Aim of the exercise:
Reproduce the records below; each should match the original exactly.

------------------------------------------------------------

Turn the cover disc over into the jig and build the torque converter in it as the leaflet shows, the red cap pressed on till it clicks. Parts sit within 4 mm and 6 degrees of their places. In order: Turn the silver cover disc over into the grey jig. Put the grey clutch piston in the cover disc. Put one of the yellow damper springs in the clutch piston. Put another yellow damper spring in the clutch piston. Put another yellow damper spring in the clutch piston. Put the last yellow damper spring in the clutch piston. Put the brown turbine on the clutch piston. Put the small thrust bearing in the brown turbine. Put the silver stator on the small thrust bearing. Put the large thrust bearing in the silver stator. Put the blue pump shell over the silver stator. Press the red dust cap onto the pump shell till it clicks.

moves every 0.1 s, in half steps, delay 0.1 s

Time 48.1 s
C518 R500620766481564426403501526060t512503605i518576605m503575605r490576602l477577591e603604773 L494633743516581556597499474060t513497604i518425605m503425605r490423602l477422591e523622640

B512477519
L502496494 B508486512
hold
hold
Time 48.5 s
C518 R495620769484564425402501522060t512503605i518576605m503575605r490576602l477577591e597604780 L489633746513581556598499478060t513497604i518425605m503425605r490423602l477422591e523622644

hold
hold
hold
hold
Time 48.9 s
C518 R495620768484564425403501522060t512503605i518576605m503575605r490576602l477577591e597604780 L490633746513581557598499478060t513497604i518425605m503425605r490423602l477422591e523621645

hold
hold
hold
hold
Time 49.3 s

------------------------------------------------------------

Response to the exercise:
Turn the cover disc over into the jig and build the torque converter in it as the leaflet shows, the red cap pressed on till it clicks. Parts sit within 4 mm and 6 degrees of their places. In order: Turn the silver cover disc over into the grey jig. Put the grey clutch piston in the cover disc. Put one of the yellow damper springs in the clutch piston. Put another yellow damper spring in the clutch piston. Put another yellow damper spring in the clutch piston. Put the last yellow damper spring in the clutch piston. Put the brown turbine on the clutch piston. Put the small thrust bearing in the brown turbine. Put the silver stator on the small thrust bearing. Put the large thrust bearing in the silver stator. Put the blue pump shell over the silver stator. Press the red dust cap onto the pump shell till it clicks.

moves every 0.1 s, in half steps, delay 0.1 s

Time 48.1 s
C518 R500620766481564426403501526060t512503605i518576605m503575605r490576602l477577591e603604773 L494633743516581556597499474060t513497604i518425605m503425605r490423602l477422591e523622640

B512477519
L502496494 B508486512
hold
hold
Time 48.5 s
C518 R495620769484564425402501522060t512503605i518576605m503575605r490576602l477577591e597604780 L489633746513581556598499478060t513497604i518425605m503425605r490423602l477422591e523622644

hold
hold
hold
hold
Time 48.9 s
C518 R495620768484564425403501522060t512503605i518576605m503575605r490576602l477577591e597604780 L490633746513581557598499478060t513497604i518425605m503425605r490423602l477422591e523621645

hold
hold
hold
hold
Time 49.3 s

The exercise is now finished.